Evidence to inform synergistic action in strengthening health system resilience (A proposed case Study on Bangladesh)


The concept of health security evolved from concerns arising out of global emergencies such as that from outbreaks of H1N1 influenza (2009), Ebola (2014) and Zika (2016) (and before that SARS,2003) with characteristics of cross-border and trans-border spread, and threat to public health and health system’s capacity to contain these. To prevent, detect and respond to infectious disease outbreaks posing threats to public health and backed by legal instrument such as the IHR (premise of health security), consensus is arising for a functioning and strong health system which delivers quality essential health care services, leaving no one behind and without financial consequences to its users (premise of universal health coverage).

Both UHC and HS seek to mitigate the effects of epidemics and cross-border pandemics on society and economics, at the level of individual and community/state, respectively. The quest for UHC and HS are conceived as two sides of the same coin, converging when looked through the lens of ‘human rights.’ In the global health agenda, synergies between the two and overcoming the fragmentations, is high up the agenda towards building a resilient health system which can prepare for, respond and sustain the epidemic crises. Thus, a ‘strategic, effective’ partnership between the two is suggested by a policy of health systems strengthening. This is to be achieved through ‘embedding GHS into UHC,’ paving the way for the development of an integrated health systems that also includes public health interventions. Also, a Lancet commission is established to look into the synergies between UHC, HS, and Health Promotion (HP), in consistence with WHO’s general programme of work (GPW) for 2019 – 2023.   

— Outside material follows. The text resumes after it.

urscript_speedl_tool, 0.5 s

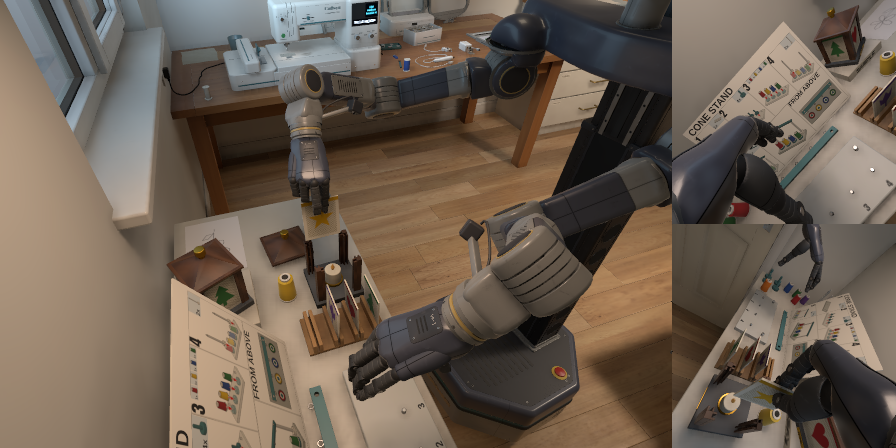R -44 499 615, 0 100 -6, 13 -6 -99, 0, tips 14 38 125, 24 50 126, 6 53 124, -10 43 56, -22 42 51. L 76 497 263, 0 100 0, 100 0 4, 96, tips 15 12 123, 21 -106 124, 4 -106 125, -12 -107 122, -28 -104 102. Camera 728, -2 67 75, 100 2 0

Cross-border spread of emerging and re-emerging infectious diseases, especially the Ebola crisis, has raised concerns among the public health professionals globally. A Global Health Security Agenda (with 12 targets) is proposed for coordination and partnership across nations for outbreak response, including a country-specific work plan for Bangladesh (using the ‘prevent, detect, respond’ framework). Bangladesh also has high political commitment to achieve UHC by 2030, leaving no one behind. It’s high time that we re-visit the concepts and activities related to UHC+HP and HS, identify the synergies and gaps, and develop an integrated system which not only provide quality health services equitably and without financial implications for the consumers, but also provide preventive health services which promote health lives, and which can prepare to prevent, detect early and respond immediately to an infectious disease outbreak including emergence of AMR. This study is expected to fill-in these knowledge gaps to inform the decision makers  the building of a ‘resilient’ health system.

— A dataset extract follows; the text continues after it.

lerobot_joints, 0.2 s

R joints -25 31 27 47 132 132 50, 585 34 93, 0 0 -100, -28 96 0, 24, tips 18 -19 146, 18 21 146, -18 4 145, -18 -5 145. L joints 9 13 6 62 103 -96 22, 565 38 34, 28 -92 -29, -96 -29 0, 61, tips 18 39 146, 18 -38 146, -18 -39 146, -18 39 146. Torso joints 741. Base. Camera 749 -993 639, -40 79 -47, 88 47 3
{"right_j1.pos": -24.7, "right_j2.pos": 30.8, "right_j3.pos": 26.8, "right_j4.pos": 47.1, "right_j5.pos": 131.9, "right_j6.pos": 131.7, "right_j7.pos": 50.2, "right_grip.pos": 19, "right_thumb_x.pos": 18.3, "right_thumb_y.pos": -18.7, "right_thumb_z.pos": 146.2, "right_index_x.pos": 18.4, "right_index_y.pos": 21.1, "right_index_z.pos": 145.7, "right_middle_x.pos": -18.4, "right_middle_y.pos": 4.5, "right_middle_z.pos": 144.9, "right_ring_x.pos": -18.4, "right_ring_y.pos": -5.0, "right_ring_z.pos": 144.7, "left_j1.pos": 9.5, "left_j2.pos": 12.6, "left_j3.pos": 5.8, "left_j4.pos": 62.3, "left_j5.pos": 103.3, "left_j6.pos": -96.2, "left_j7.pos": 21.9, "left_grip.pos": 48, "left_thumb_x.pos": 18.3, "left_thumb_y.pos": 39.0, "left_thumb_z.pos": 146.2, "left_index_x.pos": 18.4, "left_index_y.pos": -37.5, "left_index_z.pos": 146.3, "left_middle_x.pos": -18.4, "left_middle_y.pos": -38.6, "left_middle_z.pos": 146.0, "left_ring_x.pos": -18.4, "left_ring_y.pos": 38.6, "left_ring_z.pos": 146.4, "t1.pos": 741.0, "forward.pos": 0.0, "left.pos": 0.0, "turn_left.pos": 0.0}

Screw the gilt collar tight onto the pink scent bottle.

Thus, a case study on Bangladesh isproposed to feed the lancet Commission country case studies section. The objectives of this case study will be:

i) What is the current situation with respect to UHC (including health promotion activities), and HS in Bangladesh in policy and practice?  Synergies/gaps??
ii) What is the perception and experience of the key stakeholders in policy and practice about these concepts and possible actions? According to them, what are the ‘enablers’ and ‘barriers’ to overcome current ‘fragmentation’ in activities related to UHC/HP and HS in Bangladesh??
iii) How health system can be strengthened where service delivery is combined with health promotion activities including ‘prevent-detect-respond’ to infectious threats+AMR through comprehensive surveillance and monitoring involving human, animal and envirobmental health? A resilient health system which can face the onslaught of epidemics…
iv) What is the most cost-effective way of integrating the two stream of activities (UHC+HP and HS) including e.g., surveillance and monitoring? Cost of the integrated package?? Cost-benefit outcome of a unified system???

The first draft is expected to be complete by Sept. 2019.